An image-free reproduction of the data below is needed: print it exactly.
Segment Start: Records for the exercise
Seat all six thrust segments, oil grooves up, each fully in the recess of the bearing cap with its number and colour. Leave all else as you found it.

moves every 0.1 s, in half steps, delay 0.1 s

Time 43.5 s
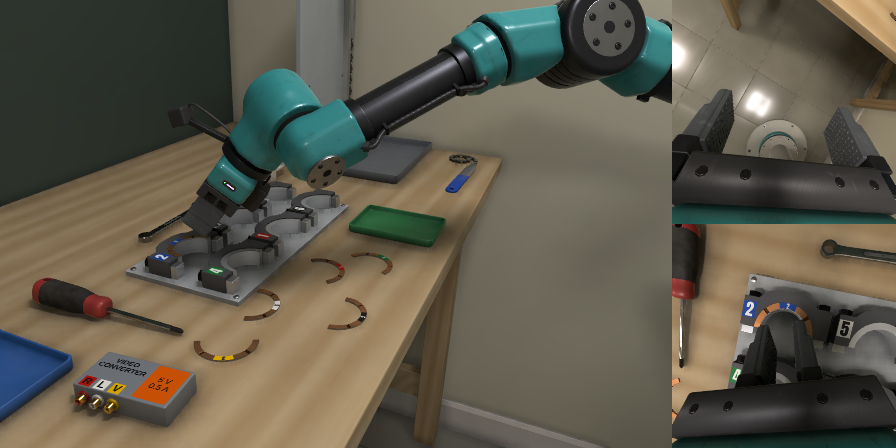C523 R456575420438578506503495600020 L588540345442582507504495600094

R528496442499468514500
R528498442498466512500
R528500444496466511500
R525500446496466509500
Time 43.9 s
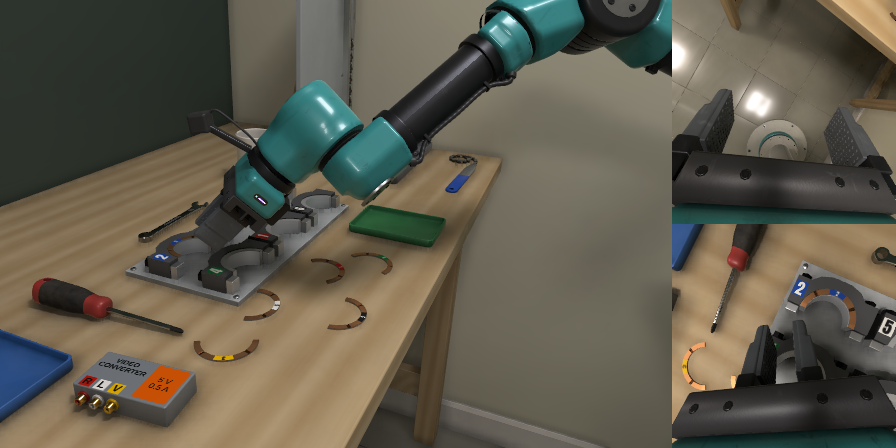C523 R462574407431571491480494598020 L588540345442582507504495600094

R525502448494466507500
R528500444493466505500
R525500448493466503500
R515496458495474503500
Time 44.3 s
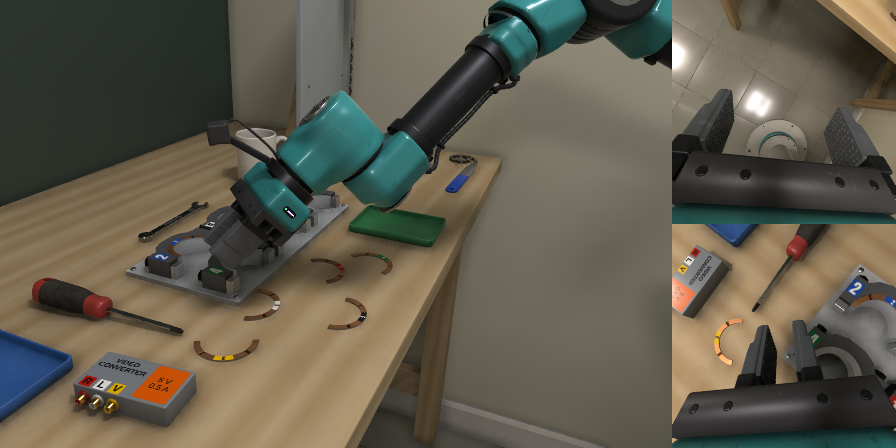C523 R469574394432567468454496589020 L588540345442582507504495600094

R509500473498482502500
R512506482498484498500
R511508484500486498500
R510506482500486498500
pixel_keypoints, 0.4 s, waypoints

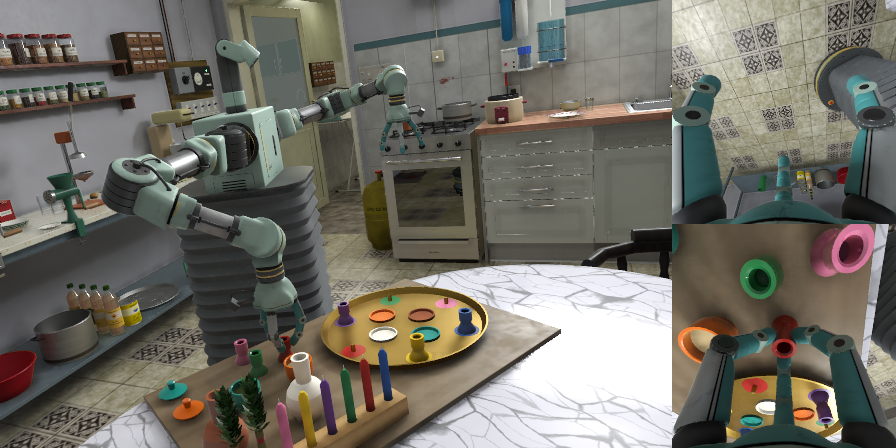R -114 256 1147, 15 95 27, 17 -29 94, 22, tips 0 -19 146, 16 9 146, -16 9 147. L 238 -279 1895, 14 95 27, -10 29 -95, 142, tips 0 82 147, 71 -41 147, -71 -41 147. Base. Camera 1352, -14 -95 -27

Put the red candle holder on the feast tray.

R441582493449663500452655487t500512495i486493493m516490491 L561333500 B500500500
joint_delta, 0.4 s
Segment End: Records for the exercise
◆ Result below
Seat all six thrust segments, oil grooves up, each fully in the recess of the bearing cap with its number and colour. Leave all else as you found it.

moves every 0.1 s, in half steps, delay 0.1 s

Time 43.5 s
C523 R456575420438578506503495600020 L588540345442582507504495600094

R528496442499468514500
R528498442498466512500
R528500444496466511500
R525500446496466509500
Time 43.9 s
C523 R462574407431571491480494598020 L588540345442582507504495600094

R525502448494466507500
R528500444493466505500
R525500448493466503500
R515496458495474503500
Time 44.3 s
C523 R469574394432567468454496589020 L588540345442582507504495600094

R509500473498482502500
R512506482498484498500
R511508484500486498500
R510506482500486498500
pixel_keypoints, 0.4 s, waypoints

R -114 256 1147, 15 95 27, 17 -29 94, 22, tips 0 -19 146, 16 9 146, -16 9 147. L 238 -279 1895, 14 95 27, -10 29 -95, 142, tips 0 82 147, 71 -41 147, -71 -41 147. Base. Camera 1352, -14 -95 -27

Put the red candle holder on the feast tray.

R441582493449663500452655487t500512495i486493493m516490491 L561333500 B500500500
joint_delta, 0.4 s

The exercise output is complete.